Сегодня, в воспоминании, все похождения с Пруденсией кажутся странными и нереальными. Почему такие банальнейшие впечатления, как ночь, дождь, свет, тень, стук шагов, шум и тишина, грязные ногти мыши, запечатлелись в моем мозгу, как на фото, мне непонятно. И вообще почему такой человек, как я, больше всего любящий потрепаться с коллегами в баре «Малатеста» или полежать с подругой в кровати, полночи проболтался по Цюриху с этой совершенно незнакомой мышью из южной Испании в поисках ее Мигеля, не могу уразуметь я и поныне. В духе великой любви к людям меня никто не воспитывал. Наверно, в тот вечер Хайди просто выбила меня из колеи.

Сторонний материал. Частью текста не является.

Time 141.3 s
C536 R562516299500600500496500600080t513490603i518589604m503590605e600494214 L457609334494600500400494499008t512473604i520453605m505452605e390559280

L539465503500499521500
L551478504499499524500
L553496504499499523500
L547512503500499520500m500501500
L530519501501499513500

Наконец мы остановились перед домом номер 73. Подъезд был закрыт. Шел двенадцатый час. Я нажал на кнопку, звонок раздался на четвертом этаже и, скатившись по лестничной клетке, отразился от парадной двери. Госпожа Люти оказалась, слава богу, мягким человеком. Ничего-ничего, сказала она, муж все равно еще смотрит телевизор. Что, впрочем, было слышно.
— Да, бедняга, — сказала госпожа Люти на лестнице. — Мы заботились о нем, как о собственном сыне.
Госпожа Люти остановилась на лестничной площадке. Сильно пахло свеженатертыми полами.
— Представьте, что бедняга пережил. Они отняли ему и вторую ногу!
Мне чуть не стало дурно. Так вот в чем дело. Вот откуда не понятые мною движения пилы. Вот что мышь хотела тогда объяснить! Мне бы уйти, но любопытство — одна из приятнейших моих слабостей, к тому ж до проезда Альберта Швейцера было уже рукой подать… В комнате Люти орал телевизор и клубился сигарный дым. В мягком кресле утопал багровый затылок в нижней рубашке и, положив босые ноги на скамейку, гипнотизировал экран. На поручне кресла балансировала полная пепельница. На горлышке «Чинзано» лежал сигарный окурок. Когда мы проходили мимо кресла, затылок даже не повернулся. Пруденсия задела пепельницу сумкой, свалила ее на ковер, и во все стороны покатились окурки.